Unfortunately, the Senate, unlike the Assembly, included a provision to include a couple of retired judges, a la the GAB, on the Ethics Commission. This was a compromise included in the bill to placate a handful of squishy Republicans. I do not know why these Republicans have such a mystical faith in the druidical robes of retired judges, but they were not going to support reforming the GAB without them. More than likely, the inclusion of the retired judges was more for the purpose demonstrating the power of a frustrated wing of the Republican Senate caucus than any actual attempt at making the bill better for Wisconsinites.

Both Senate bills were slightly different than the versions passed last month by the Assembly, so the Assembly will reconvene next week to vote on the Senate version of the bills. Assuming that the Assembly passes the identical version, which it is widely expected to do, the bills are headed to Gov. Scott Walker’s desk, where the governor will hopefully use his veto pen to correct some of the illconceived concessions that found their way into the bill. In any case, Wisconsin is well on its way to a better political process.

}

0614, 10 November 2015

1 Comment

  1. John Foust

    “Bad people wielding too much power in too much secrecy”? Compare and contrast to the WisGOP efforts to gut the open records laws.
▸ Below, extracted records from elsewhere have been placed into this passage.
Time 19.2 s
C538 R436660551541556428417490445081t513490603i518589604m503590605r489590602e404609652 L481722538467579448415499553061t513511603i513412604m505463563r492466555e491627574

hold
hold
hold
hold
    “Donors will still have to disclose their occupation, but not their specific employer.” Explain why disclosing an occupation is important. Explain why it’s more important than employer. Why should donor names be disclosed at all? Wouldn’t anonymous donation deliver even more freedom?

    “The best defense against the ravages of tyranny is to accept the fallibility of mankind and build government structures on the foundation of competing interests.” Explain how government could compete with itself in order to prevent “the ravages of tyranny”, given that the first four definitions of “tyranny” (from Dictionary.com) are “arbitrary or unrestrained exercise of power; despotic abuse of authority. Synonyms: despotism, absolutism, dictatorship. 2. the government or rule of a tyrant or absolute ruler. 3. a state ruled by a tyrant or absolute ruler.
    4. oppressive or unjustly severe government on the part of any ruler.”
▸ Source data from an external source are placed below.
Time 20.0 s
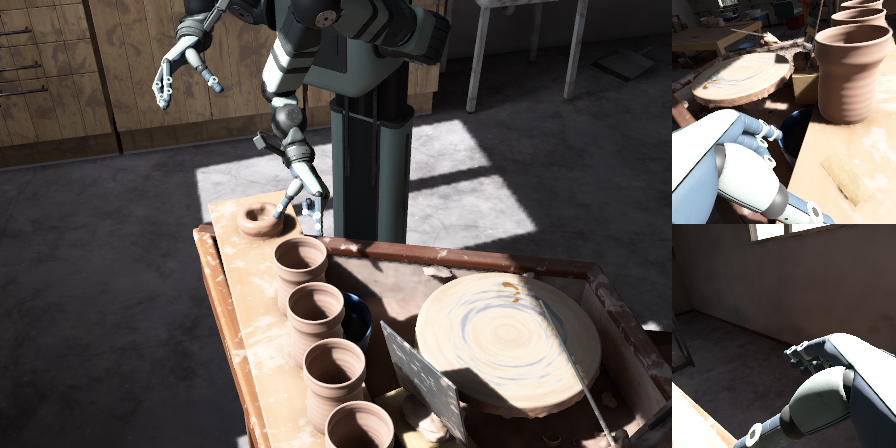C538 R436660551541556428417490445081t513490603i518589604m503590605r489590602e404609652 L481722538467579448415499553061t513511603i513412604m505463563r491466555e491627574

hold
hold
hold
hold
    If squishy Republicans have “mystical faith in the druidical robes of retired judges”, compare and contrast to the beliefs of the Founding Fathers regarding the role of a justice system.

    “If a donor refuses, there is nothing anyone can do about it.” Explain why the campaign assistant cannot simply refuse the donor’s check. Explain how Walker’s campaign might’ve recently jumped from ~2% non-compliance on this point to ~30% non-compliance.

    “The disclosure of employers has been used by activists to target businesses for retribution…” Give examples of businesses who have been targeted by activists because of the donations of their employees (as opposed to the business owners) and explain the forms of retribution that were tyrannically laid upon them. Compare and contrast to the usefulness of the recall petitions to the WisGOP, and list examples.

    “The employer does not have a right to tell an employee which candidates to support.” Explain how removing the employer disclosure improves the watchful eye of the public and the press, given that all an employer has to say to an employee is “I’d really like you to deliver this check under your name.”